June Poems
May was spent mostly taking notes on phenomenology and working on a chapter book, so these poems come from June.
Declaration of Camping: Devil's Lake, 5JUNE2021/1437
When one goes camping with a wife, loved ones, or family,
It should always be kept in mind
That camping is the removal of social structures
and centered on time spent loving what is natural.
With a good time spent on meditation of that first technology--fire.
Apart from that which protects our wild spaces,
There should be no oughta's, mustofs, needto's,
or any other claim to another's pure enjoyment of freedom .
Thoughts on Plastic
I was sitting by the campfire
on a warm afternoon,
Nudging lunch fire logs
To the completion of their combustion.
A long and tedious task,
For those with time and desire to embrace
the warm and smoky tedium.
A member of our party,
meaning no harm,
threw a paper plate and bowl
into the embers -- still smoldering
as I write this down an hour later.
Normal plates of paper tend to burst into flame,
But these vessels of our erstwhile lunch darkened,
and form shifted, and melted; rather than
bursting into flame;
And I realized the omnipresent nature of plastic.
Case in point:
Last week I had a molar removed, which left a small cavern in my upper left-hand jaw,
and a piece of hamburger,
And a piece of hamburger
from a foil meal settled
deeply into the pocket.
With mild consternation,
I tongued it, picked at it with my pinkie, swished beer, wine, and water to wash it away,
And eventually it dislodged leading to a ranscendent freedom from interior oppression--
the demands of a troubling crumb of meat.
Then this morning
I was telling sweet Penny
how to catch a whale with a worm.
Put the worm on the hook,
and catch a minnow.
Put the minnow on the hook
and catch a barracuda;
put the barracuda on a hook,
and catch a whale.
Only here did I correct my awful science,
realizing that whales eat krill and plankton,
sifting it in their remarkable baleen.
Then I thought of the island of microplastics,
the size of Texas,
and the billions of plastic pellets that coat Malaysia's shores,
and I thought of the hamburger in my toothhole,
and the plastic in the whale's baleen.
And even though it is a potential problem now
rather than a known actuality--
Humans-- the wisdom toting beasts, should see to it that they reduce
chance hazards four our fellow creatures,
rather than leave the campsite a booby-trapped mess.
Hiakuish
Sitting in the woods,
Gourd pierced by phantom arrow
Launched centuries ago.
Hail Mary for a Turtle
It was impressed upon me, in my youth,
that the appropriate response to the call of a siren
--whether ambulance, fire truck, or police--
is to say a "Hail Mary,"
Because, in today's parlance,
somebody somewhere is having a bad day.
So, I pray.
--a knee-jerk reaction, but sincere.
Thus, today, driving downtown on the great river road,
I slowed past the remains of a broken turtle.

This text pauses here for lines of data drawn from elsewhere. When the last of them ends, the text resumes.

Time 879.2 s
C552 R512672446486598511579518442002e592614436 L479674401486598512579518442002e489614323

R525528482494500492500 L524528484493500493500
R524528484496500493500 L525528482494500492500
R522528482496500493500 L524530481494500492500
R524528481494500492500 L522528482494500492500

The "Hail Mary" found its way out,
but I stopped up short,
realizing that the turtle had no cause for grace,
having not descended from the poisoned fruit eaters.
And so, old turtle,
when sirens sing for me, one last time,
I'll meet you as you are your fuller self,
and look at the cracks in your shell,
cracks of a part that didn't last.
In the Garden
A bird chirps in an elm
answered by two birds in a cedar.
Sadie, who was whining on the porch,
is now sprawled on a warm sun lawn.
Two lads pass by;
One repeats the phrase "gaming strategy" twice in the time it takes the two to pass our garden frontage.
Two parents and a pre-ambulator: too quiet to hear more than a murmur.
Of course, there are less natural sounds:
--the factories on the riverfront,
--the basslines of a radio,
--car wheels whirring down 44th Avenue.
--the ubiquitous blare of a Harley, blowing open its pipes.
Seven sparrows flee the elm's wide arms;
one chirps anon, unanswered,
and who am I to say what is natural?
A Harley blats off, and I say, "I am."